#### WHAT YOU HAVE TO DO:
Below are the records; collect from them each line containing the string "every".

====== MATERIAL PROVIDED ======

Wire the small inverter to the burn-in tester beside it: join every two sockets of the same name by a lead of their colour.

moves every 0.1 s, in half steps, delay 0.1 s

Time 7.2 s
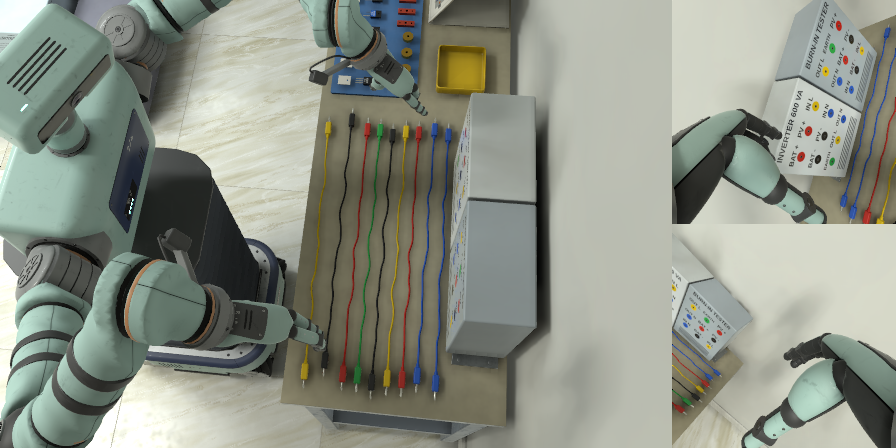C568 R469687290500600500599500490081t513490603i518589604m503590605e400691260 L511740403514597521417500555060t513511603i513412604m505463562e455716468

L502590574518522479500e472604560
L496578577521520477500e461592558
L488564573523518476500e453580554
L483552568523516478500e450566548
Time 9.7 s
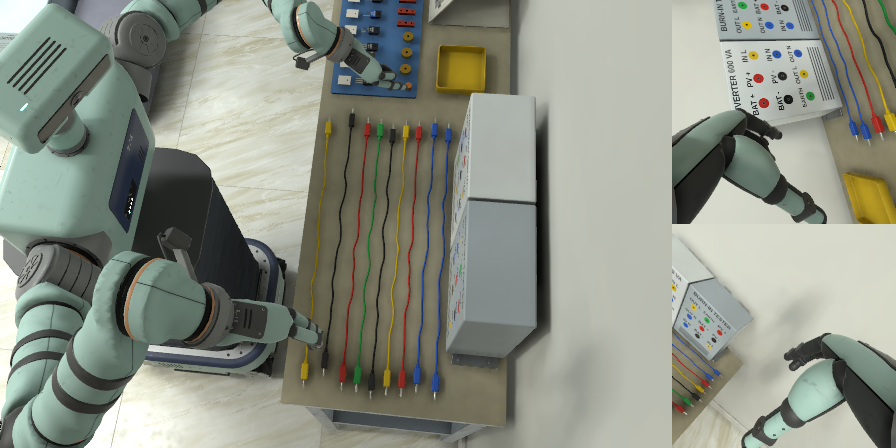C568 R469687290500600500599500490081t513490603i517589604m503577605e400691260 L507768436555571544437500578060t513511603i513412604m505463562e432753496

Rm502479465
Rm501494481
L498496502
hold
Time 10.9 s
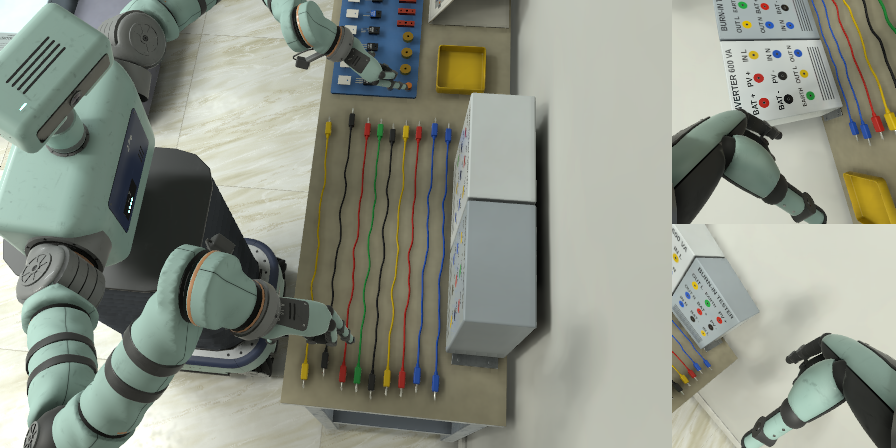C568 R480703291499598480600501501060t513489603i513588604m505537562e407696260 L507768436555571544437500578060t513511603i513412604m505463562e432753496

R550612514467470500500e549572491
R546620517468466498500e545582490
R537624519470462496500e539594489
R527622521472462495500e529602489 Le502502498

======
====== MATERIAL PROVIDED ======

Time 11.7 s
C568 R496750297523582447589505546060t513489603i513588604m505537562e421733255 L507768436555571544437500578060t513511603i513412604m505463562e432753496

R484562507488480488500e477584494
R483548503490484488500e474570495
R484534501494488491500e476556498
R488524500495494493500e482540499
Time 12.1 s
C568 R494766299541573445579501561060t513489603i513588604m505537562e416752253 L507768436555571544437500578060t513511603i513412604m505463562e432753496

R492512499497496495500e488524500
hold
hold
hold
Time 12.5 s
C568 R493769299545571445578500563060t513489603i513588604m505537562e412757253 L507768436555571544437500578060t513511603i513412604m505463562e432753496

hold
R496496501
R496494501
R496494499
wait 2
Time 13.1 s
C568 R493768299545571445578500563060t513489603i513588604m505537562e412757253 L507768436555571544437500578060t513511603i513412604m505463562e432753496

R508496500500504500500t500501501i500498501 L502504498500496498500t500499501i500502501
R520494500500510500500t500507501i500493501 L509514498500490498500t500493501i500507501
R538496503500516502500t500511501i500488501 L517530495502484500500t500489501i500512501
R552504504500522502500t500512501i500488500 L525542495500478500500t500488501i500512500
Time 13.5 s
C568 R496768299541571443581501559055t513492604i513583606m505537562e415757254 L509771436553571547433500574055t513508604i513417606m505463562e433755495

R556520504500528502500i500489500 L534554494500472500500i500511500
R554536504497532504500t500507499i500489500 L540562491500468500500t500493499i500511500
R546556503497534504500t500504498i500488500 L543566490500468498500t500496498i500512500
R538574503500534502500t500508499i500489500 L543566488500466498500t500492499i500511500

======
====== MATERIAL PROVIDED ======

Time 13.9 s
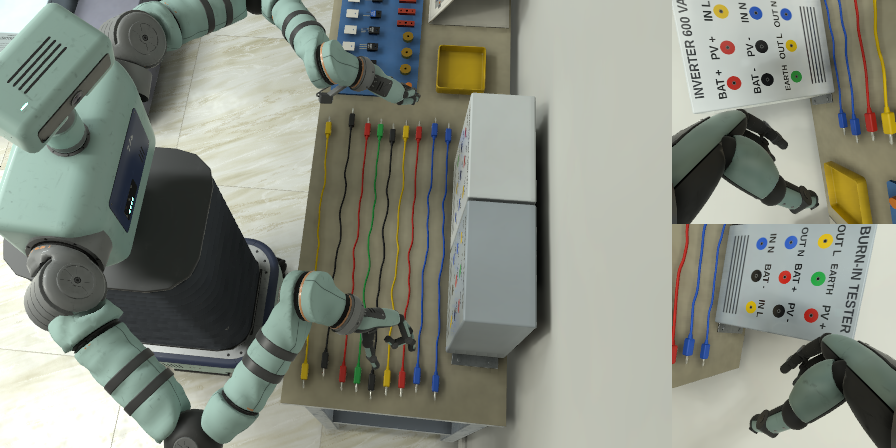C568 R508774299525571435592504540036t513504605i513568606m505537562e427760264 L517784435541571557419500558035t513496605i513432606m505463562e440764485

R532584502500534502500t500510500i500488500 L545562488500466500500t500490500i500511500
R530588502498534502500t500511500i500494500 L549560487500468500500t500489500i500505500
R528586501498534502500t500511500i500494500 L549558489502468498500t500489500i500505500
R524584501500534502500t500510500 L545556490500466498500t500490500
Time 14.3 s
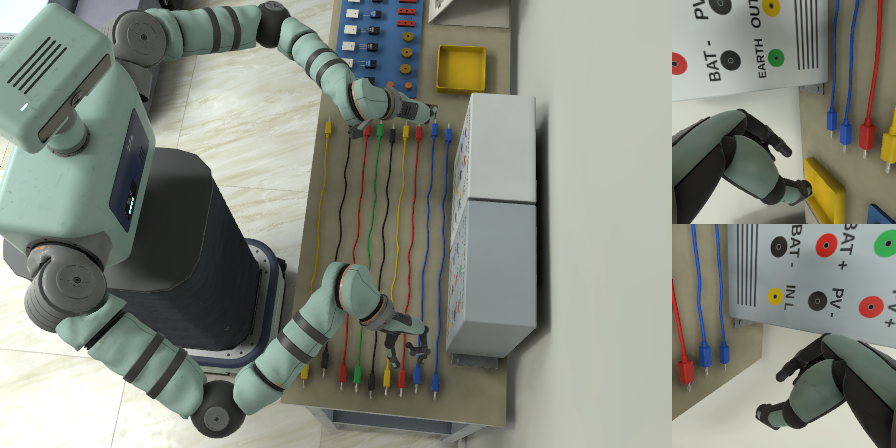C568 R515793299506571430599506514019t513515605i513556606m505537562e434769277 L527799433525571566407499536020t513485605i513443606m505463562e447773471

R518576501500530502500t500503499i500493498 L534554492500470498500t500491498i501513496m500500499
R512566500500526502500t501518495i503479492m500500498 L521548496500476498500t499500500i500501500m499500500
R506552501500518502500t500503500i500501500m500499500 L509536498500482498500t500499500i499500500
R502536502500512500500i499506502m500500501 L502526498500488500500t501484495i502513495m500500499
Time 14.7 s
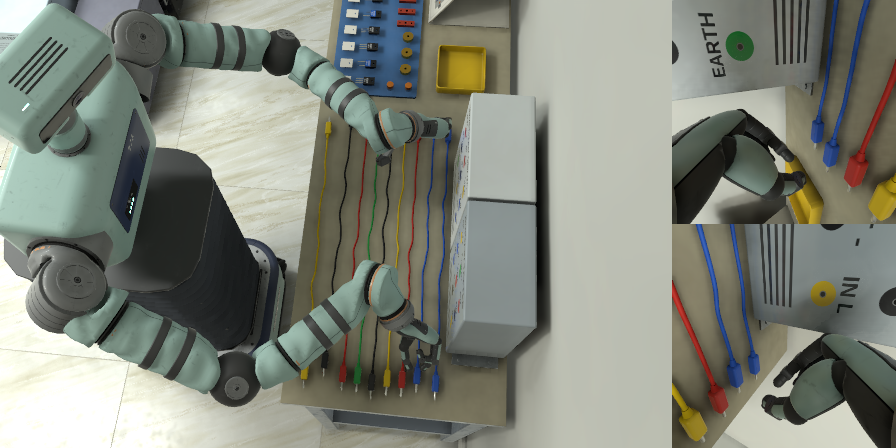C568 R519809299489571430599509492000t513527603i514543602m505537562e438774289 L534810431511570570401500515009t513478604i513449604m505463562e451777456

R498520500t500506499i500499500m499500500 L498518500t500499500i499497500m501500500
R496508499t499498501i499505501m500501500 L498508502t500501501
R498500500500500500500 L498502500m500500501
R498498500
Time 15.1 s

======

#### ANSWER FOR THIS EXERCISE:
Wire the small inverter to the burn-in tester beside it: join every two sockets of the same name by a lead of their colour.
moves every 0.1 s, in half steps, delay 0.1 s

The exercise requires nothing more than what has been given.